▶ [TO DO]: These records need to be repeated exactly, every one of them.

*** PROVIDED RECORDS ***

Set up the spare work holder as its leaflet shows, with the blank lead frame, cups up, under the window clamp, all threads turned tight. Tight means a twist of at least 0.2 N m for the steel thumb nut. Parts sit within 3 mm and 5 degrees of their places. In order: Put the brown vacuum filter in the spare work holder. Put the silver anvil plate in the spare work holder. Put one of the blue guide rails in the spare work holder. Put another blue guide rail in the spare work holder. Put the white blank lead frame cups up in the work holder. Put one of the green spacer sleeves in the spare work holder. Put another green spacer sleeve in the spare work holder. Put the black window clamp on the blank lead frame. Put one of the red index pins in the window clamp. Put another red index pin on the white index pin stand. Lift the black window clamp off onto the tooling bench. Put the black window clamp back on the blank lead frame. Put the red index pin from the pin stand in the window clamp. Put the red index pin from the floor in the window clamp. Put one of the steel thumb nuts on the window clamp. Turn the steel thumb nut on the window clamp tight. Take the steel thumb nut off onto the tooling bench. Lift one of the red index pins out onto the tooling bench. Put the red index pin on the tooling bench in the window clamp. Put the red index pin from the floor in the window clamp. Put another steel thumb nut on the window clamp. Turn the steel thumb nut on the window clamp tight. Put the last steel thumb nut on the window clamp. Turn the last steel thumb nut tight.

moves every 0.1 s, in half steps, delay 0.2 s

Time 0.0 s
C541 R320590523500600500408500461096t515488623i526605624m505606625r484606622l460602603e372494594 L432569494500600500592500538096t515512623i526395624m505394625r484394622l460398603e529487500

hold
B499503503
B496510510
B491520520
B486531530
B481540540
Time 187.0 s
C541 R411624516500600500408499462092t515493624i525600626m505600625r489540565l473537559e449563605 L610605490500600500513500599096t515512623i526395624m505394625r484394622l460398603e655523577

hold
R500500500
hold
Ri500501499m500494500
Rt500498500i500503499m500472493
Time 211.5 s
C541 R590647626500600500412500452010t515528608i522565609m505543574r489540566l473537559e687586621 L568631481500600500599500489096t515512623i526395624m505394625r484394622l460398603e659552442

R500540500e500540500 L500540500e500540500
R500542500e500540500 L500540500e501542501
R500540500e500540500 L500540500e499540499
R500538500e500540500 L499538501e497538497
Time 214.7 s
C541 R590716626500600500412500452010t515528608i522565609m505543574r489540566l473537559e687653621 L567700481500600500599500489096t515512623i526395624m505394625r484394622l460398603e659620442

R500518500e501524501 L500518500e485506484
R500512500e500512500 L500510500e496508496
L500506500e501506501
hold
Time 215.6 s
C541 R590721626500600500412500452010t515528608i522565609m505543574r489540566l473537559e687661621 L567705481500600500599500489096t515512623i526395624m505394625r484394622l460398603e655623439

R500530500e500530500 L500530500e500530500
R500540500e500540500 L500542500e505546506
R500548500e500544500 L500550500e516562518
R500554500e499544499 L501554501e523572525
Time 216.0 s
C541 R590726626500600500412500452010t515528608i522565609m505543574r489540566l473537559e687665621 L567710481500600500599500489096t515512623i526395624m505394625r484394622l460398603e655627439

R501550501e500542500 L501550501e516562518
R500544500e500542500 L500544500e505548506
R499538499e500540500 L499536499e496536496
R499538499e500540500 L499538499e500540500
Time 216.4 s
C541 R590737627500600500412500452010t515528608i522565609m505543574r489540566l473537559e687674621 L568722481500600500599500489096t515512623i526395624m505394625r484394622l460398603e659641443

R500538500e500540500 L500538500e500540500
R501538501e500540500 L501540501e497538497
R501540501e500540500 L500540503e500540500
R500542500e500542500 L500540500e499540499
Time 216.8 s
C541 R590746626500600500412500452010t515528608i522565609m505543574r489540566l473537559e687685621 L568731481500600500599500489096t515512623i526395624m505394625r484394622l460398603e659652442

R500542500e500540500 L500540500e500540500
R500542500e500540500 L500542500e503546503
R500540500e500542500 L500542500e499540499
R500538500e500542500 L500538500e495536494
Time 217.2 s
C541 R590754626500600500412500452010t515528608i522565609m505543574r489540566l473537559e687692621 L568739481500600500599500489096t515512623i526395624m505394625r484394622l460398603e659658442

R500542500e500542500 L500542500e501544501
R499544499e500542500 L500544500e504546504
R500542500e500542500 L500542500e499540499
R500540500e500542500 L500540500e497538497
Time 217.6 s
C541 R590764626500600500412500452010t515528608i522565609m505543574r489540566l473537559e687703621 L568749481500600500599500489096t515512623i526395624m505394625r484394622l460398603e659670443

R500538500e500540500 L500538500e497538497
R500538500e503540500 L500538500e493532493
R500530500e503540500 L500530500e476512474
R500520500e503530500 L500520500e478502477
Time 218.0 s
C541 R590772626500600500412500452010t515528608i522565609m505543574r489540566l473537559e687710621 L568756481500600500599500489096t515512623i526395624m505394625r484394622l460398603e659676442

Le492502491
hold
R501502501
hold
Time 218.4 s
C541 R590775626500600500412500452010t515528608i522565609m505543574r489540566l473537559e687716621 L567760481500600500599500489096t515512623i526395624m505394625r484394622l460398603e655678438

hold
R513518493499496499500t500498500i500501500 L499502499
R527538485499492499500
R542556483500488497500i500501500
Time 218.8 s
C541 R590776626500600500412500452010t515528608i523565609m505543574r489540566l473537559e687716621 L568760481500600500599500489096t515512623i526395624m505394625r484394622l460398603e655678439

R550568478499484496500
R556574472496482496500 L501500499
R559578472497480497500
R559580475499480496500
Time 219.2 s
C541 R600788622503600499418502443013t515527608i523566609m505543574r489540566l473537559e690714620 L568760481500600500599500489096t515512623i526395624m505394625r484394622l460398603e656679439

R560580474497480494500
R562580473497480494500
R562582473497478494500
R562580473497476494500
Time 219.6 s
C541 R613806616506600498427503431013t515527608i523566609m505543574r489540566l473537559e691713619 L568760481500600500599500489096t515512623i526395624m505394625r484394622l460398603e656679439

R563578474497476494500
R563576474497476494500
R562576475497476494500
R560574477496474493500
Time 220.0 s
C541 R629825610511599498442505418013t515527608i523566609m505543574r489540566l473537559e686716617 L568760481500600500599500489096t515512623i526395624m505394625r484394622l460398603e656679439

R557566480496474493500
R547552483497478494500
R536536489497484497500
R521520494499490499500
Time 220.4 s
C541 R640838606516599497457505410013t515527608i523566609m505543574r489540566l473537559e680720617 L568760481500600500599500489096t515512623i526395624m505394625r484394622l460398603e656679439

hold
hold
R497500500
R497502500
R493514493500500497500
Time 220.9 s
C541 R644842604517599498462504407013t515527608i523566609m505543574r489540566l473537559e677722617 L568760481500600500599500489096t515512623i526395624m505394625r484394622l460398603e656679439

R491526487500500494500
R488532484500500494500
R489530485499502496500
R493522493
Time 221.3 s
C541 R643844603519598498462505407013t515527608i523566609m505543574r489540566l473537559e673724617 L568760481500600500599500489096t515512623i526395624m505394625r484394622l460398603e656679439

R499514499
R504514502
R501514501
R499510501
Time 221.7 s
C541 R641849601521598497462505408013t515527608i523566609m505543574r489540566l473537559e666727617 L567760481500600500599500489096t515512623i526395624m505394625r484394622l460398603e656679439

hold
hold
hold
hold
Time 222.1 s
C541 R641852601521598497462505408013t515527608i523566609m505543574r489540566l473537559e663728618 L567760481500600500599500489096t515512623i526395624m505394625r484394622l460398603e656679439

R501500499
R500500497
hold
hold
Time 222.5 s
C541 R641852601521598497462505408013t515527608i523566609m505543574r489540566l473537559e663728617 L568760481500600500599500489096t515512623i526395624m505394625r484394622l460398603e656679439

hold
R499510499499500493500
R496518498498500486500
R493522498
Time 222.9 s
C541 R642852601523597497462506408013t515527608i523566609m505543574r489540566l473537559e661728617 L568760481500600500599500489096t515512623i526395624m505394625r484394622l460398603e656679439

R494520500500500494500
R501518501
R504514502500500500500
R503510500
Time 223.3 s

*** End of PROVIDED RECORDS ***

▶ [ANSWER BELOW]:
Set up the spare work holder as its leaflet shows, with the blank lead frame, cups up, under the window clamp, all threads turned tight. Tight means a twist of at least 0.2 N m for the steel thumb nut. Parts sit within 3 mm and 5 degrees of their places. In order: Put the brown vacuum filter in the spare work holder. Put the silver anvil plate in the spare work holder. Put one of the blue guide rails in the spare work holder. Put another blue guide rail in the spare work holder. Put the white blank lead frame cups up in the work holder. Put one of the green spacer sleeves in the spare work holder. Put another green spacer sleeve in the spare work holder. Put the black window clamp on the blank lead frame. Put one of the red index pins in the window clamp. Put another red index pin on the white index pin stand. Lift the black window clamp off onto the tooling bench. Put the black window clamp back on the blank lead frame. Put the red index pin from the pin stand in the window clamp. Put the red index pin from the floor in the window clamp. Put one of the steel thumb nuts on the window clamp. Turn the steel thumb nut on the window clamp tight. Take the steel thumb nut off onto the tooling bench. Lift one of the red index pins out onto the tooling bench. Put the red index pin on the tooling bench in the window clamp. Put the red index pin from the floor in the window clamp. Put another steel thumb nut on the window clamp. Turn the steel thumb nut on the window clamp tight. Put the last steel thumb nut on the window clamp. Turn the last steel thumb nut tight.

moves every 0.1 s, in half steps, delay 0.2 s

Time 0.0 s
C541 R320590523500600500408500461096t515488623i526605624m505606625r484606622l460602603e372494594 L432569494500600500592500538096t515512623i526395624m505394625r484394622l460398603e529487500

hold
B499503503
B496510510
B491520520
B486531530
B481540540
Time 187.0 s
C541 R411624516500600500408499462092t515493624i525600626m505600625r489540565l473537559e449563605 L610605490500600500513500599096t515512623i526395624m505394625r484394622l460398603e655523577

hold
R500500500
hold
Ri500501499m500494500
Rt500498500i500503499m500472493
Time 211.5 s
C541 R590647626500600500412500452010t515528608i522565609m505543574r489540566l473537559e687586621 L568631481500600500599500489096t515512623i526395624m505394625r484394622l460398603e659552442

R500540500e500540500 L500540500e500540500
R500542500e500540500 L500540500e501542501
R500540500e500540500 L500540500e499540499
R500538500e500540500 L499538501e497538497
Time 214.7 s
C541 R590716626500600500412500452010t515528608i522565609m505543574r489540566l473537559e687653621 L567700481500600500599500489096t515512623i526395624m505394625r484394622l460398603e659620442

R500518500e501524501 L500518500e485506484
R500512500e500512500 L500510500e496508496
L500506500e501506501
hold
Time 215.6 s
C541 R590721626500600500412500452010t515528608i522565609m505543574r489540566l473537559e687661621 L567705481500600500599500489096t515512623i526395624m505394625r484394622l460398603e655623439

R500530500e500530500 L500530500e500530500
R500540500e500540500 L500542500e505546506
R500548500e500544500 L500550500e516562518
R500554500e499544499 L501554501e523572525
Time 216.0 s
C541 R590726626500600500412500452010t515528608i522565609m505543574r489540566l473537559e687665621 L567710481500600500599500489096t515512623i526395624m505394625r484394622l460398603e655627439

R501550501e500542500 L501550501e516562518
R500544500e500542500 L500544500e505548506
R499538499e500540500 L499536499e496536496
R499538499e500540500 L499538499e500540500
Time 216.4 s
C541 R590737627500600500412500452010t515528608i522565609m505543574r489540566l473537559e687674621 L568722481500600500599500489096t515512623i526395624m505394625r484394622l460398603e659641443

R500538500e500540500 L500538500e500540500
R501538501e500540500 L501540501e497538497
R501540501e500540500 L500540503e500540500
R500542500e500542500 L500540500e499540499
Time 216.8 s
C541 R590746626500600500412500452010t515528608i522565609m505543574r489540566l473537559e687685621 L568731481500600500599500489096t515512623i526395624m505394625r484394622l460398603e659652442

R500542500e500540500 L500540500e500540500
R500542500e500540500 L500542500e503546503
R500540500e500542500 L500542500e499540499
R500538500e500542500 L500538500e495536494
Time 217.2 s
C541 R590754626500600500412500452010t515528608i522565609m505543574r489540566l473537559e687692621 L568739481500600500599500489096t515512623i526395624m505394625r484394622l460398603e659658442

R500542500e500542500 L500542500e501544501
R499544499e500542500 L500544500e504546504
R500542500e500542500 L500542500e499540499
R500540500e500542500 L500540500e497538497
Time 217.6 s
C541 R590764626500600500412500452010t515528608i522565609m505543574r489540566l473537559e687703621 L568749481500600500599500489096t515512623i526395624m505394625r484394622l460398603e659670443

R500538500e500540500 L500538500e497538497
R500538500e503540500 L500538500e493532493
R500530500e503540500 L500530500e476512474
R500520500e503530500 L500520500e478502477
Time 218.0 s
C541 R590772626500600500412500452010t515528608i522565609m505543574r489540566l473537559e687710621 L568756481500600500599500489096t515512623i526395624m505394625r484394622l460398603e659676442

Le492502491
hold
R501502501
hold
Time 218.4 s
C541 R590775626500600500412500452010t515528608i522565609m505543574r489540566l473537559e687716621 L567760481500600500599500489096t515512623i526395624m505394625r484394622l460398603e655678438

hold
R513518493499496499500t500498500i500501500 L499502499
R527538485499492499500
R542556483500488497500i500501500
Time 218.8 s
C541 R590776626500600500412500452010t515528608i523565609m505543574r489540566l473537559e687716621 L568760481500600500599500489096t515512623i526395624m505394625r484394622l460398603e655678439

R550568478499484496500
R556574472496482496500 L501500499
R559578472497480497500
R559580475499480496500
Time 219.2 s
C541 R600788622503600499418502443013t515527608i523566609m505543574r489540566l473537559e690714620 L568760481500600500599500489096t515512623i526395624m505394625r484394622l460398603e656679439

R560580474497480494500
R562580473497480494500
R562582473497478494500
R562580473497476494500
Time 219.6 s
C541 R613806616506600498427503431013t515527608i523566609m505543574r489540566l473537559e691713619 L568760481500600500599500489096t515512623i526395624m505394625r484394622l460398603e656679439

R563578474497476494500
R563576474497476494500
R562576475497476494500
R560574477496474493500
Time 220.0 s
C541 R629825610511599498442505418013t515527608i523566609m505543574r489540566l473537559e686716617 L568760481500600500599500489096t515512623i526395624m505394625r484394622l460398603e656679439

R557566480496474493500
R547552483497478494500
R536536489497484497500
R521520494499490499500
Time 220.4 s
C541 R640838606516599497457505410013t515527608i523566609m505543574r489540566l473537559e680720617 L568760481500600500599500489096t515512623i526395624m505394625r484394622l460398603e656679439

hold
hold
R497500500
R497502500
R493514493500500497500
Time 220.9 s
C541 R644842604517599498462504407013t515527608i523566609m505543574r489540566l473537559e677722617 L568760481500600500599500489096t515512623i526395624m505394625r484394622l460398603e656679439

R491526487500500494500
R488532484500500494500
R489530485499502496500
R493522493
Time 221.3 s
C541 R643844603519598498462505407013t515527608i523566609m505543574r489540566l473537559e673724617 L568760481500600500599500489096t515512623i526395624m505394625r484394622l460398603e656679439

R499514499
R504514502
R501514501
R499510501
Time 221.7 s
C541 R641849601521598497462505408013t515527608i523566609m505543574r489540566l473537559e666727617 L567760481500600500599500489096t515512623i526395624m505394625r484394622l460398603e656679439

hold
hold
hold
hold
Time 222.1 s
C541 R641852601521598497462505408013t515527608i523566609m505543574r489540566l473537559e663728618 L567760481500600500599500489096t515512623i526395624m505394625r484394622l460398603e656679439

R501500499
R500500497
hold
hold
Time 222.5 s
C541 R641852601521598497462505408013t515527608i523566609m505543574r489540566l473537559e663728617 L568760481500600500599500489096t515512623i526395624m505394625r484394622l460398603e656679439

hold
R499510499499500493500
R496518498498500486500
R493522498
Time 222.9 s
C541 R642852601523597497462506408013t515527608i523566609m505543574r489540566l473537559e661728617 L568760481500600500599500489096t515512623i526395624m505394625r484394622l460398603e656679439

R494520500500500494500
R501518501
R504514502500500500500
R503510500
Time 223.3 s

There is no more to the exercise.